En 2014, l’Agence européenne des médicaments a approuvé le médicament Tecfidera pour le traitement de la sclérose en plaques récurrente, une maladie neurodégénérative qui affecte des millions de personnes dans le monde. Dans la sclérose en plaques, l’inflammation endommage l’isolation protectrice de la myéline autour des nerfs et les nerfs eux-mêmes.
L’ingrédient actif de Tecfidera est le fumarate de diméthyle, un composé dont on pense qu’il module le système immunitaire, agissant ainsi comme un anti-inflammatoire qui atténue les symptômes de la sclérose en plaques.
Mais il y avait un détail de l’approbation de Tecfidera qui aurait pu être un peu moins apprécié : il a mis sur le marché un membre de la classe de médicaments relativement nouvelle – et encore largement inexplorée – connue sous le nom d’électrophiles réactifs.
Les composés électrophiles réactifs comme le fumarate de diméthyle sont des molécules qui « cherchent » à se lier avec des atomes ou d’autres molécules qui ont une paire d’électrons disponible. L’ajout d’une unité électrophile à certains médicaments augmente considérablement l’efficacité pharmacologique, ce qui a généré de nombreuses activités de recherche dans ce domaine.
Le problème, cependant, est que nous ne savons pas exactement comment fonctionnent la plupart des médicaments électrophiles réactifs, ce qui rend difficile de prédire leurs effets et leurs résultats, et d’en concevoir efficacement de nouveaux. Le principal obstacle est que les électrophiles réactifs semblent être très « promis » à l’intérieur du corps ou même d’une cellule, se liant à de multiples cibles en dehors de celles prévues, ce qui peut entraîner des effets secondaires inattendus et une toxicité médicamenteuse, et, dans les cas extrêmes, décès.

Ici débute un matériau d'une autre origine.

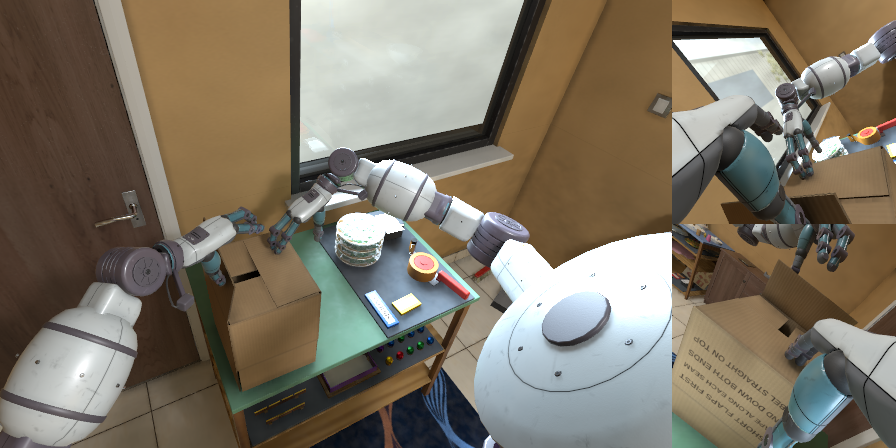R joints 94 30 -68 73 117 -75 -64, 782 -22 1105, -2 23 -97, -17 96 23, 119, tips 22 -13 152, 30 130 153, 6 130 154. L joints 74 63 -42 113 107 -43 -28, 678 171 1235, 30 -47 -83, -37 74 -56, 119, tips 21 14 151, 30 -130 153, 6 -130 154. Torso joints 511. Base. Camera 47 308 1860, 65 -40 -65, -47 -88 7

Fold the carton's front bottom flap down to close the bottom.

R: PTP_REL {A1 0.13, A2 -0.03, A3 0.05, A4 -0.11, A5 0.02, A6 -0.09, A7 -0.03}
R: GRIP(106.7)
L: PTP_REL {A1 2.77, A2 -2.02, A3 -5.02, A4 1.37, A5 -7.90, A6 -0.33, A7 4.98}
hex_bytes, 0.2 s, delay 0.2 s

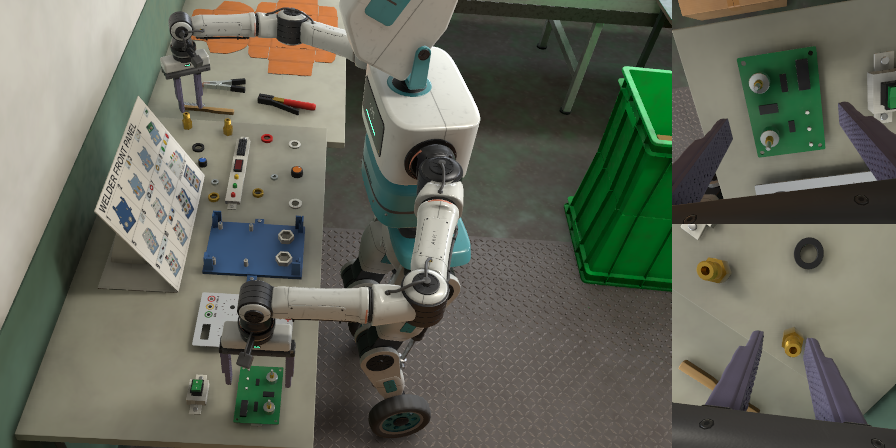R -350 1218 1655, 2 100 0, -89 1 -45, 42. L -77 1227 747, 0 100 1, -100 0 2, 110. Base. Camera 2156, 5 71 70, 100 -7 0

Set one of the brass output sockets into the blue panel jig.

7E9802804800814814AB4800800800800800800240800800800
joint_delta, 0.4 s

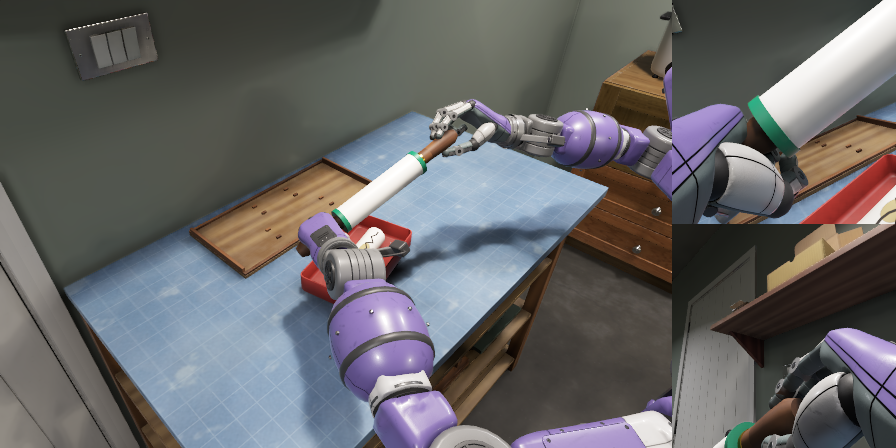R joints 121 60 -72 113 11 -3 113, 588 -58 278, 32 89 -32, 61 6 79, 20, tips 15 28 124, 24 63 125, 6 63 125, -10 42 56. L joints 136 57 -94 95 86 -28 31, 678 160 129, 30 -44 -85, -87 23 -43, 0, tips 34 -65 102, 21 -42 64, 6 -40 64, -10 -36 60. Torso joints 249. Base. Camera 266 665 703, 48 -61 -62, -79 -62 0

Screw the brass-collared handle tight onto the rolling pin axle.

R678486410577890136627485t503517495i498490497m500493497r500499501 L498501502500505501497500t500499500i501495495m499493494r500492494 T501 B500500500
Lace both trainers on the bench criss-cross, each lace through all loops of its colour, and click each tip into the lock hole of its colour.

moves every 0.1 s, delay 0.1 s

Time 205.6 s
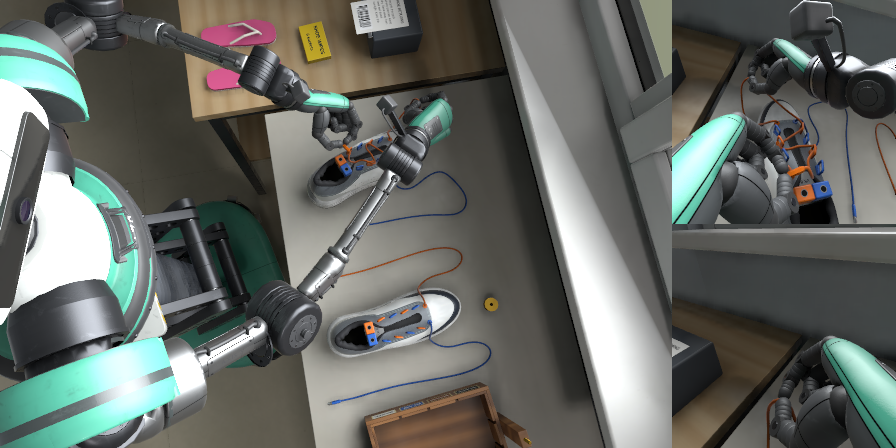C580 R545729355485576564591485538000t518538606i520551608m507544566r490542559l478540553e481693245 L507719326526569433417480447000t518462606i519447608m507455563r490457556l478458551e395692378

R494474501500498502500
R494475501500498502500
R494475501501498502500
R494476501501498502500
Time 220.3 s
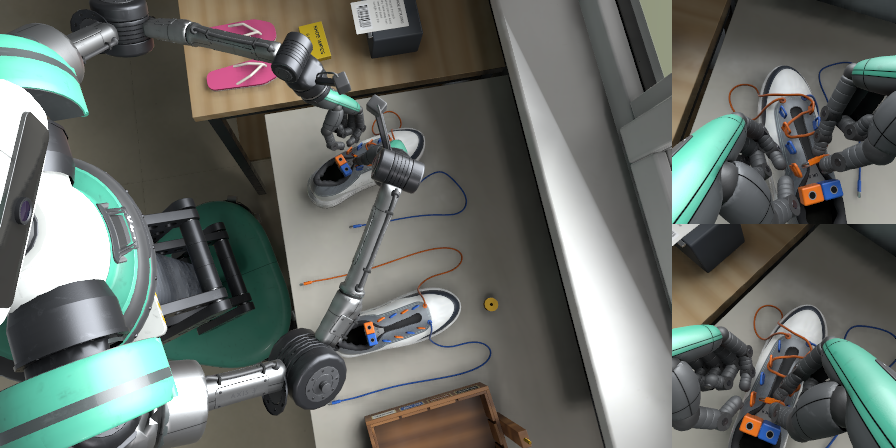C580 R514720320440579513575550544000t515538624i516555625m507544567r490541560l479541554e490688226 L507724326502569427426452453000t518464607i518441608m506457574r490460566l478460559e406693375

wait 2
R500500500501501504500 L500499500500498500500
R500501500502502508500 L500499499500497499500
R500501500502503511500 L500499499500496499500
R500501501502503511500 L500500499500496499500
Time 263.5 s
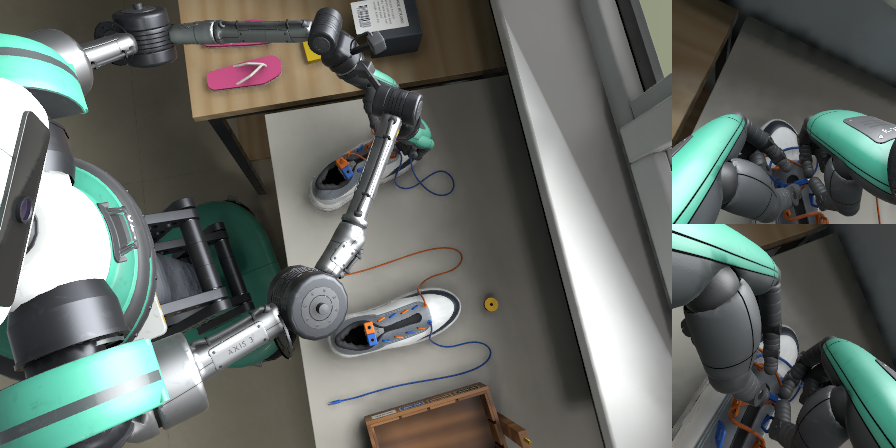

Aujourd’hui, une équipe de scientifiques de l’EPFL dirigée par le professeur Yimon Aye a pu faire une percée significative dans l’étude des effets des électrophiles réactifs dans le corps. Les scientifiques ont utilisé une technique appelée « électrophiles et oxydants réactifs ciblables » ou T-REX en abrégé. T-REX et les « technologies REX » plus larges ont été développées par le professeur Aye au cours de son travail à l’Université Cornell alors qu’elle cherchait à comprendre les mécanismes de la signalisation électrophile. Publiée pour la première fois en 2016, la méthode T-REX libère un électrophile spécifique vers une protéine cible, dont les ramifications peuvent être observées dans l’espace et le temps, et dans les cellules vivantes.
Dans cette étude, les chercheurs ont adapté le T-REX pour qu’il soit compatible avec le poisson zèbre (une technique qu’ils ont nommée Z-REX), et l’ont utilisé pour étudier systématiquement les interactions du fumarate de diméthyle électrophile dans Tecfidera, et comment ces interactions produisent les effets immunomodulateurs de Tecfidera.
Les scientifiques ont ciblé la protéine Keap-1, connue comme suppresseur de cancer et de métastases, qui a été débattue comme une cible potentielle pour le fumarate de diméthyle. En utilisant Z-REX pour cibler Keap-1 avec divers électrophiles, ils ont découvert que certains d’entre eux déclenchaient une voie de signalisation qui conduit à l’apoptose des neutrophiles et des macrophages.
Cette voie implique également de nouveaux « acteurs protéiques » qui n’avaient pas été envisagés auparavant dans le domaine de Tecfidera. En supprimant ces « joueurs », les chercheurs ont découvert que les effets anti-inflammatoires de Tecfidera, qui en font un traitement contre la sclérose en plaques, étaient également abolis.
Le travail démontre que Z-REX, et par extension, les technologies REX, sont des outils efficaces pour étudier les interactions des composés électrophiles et des médicaments dans les organismes vivants.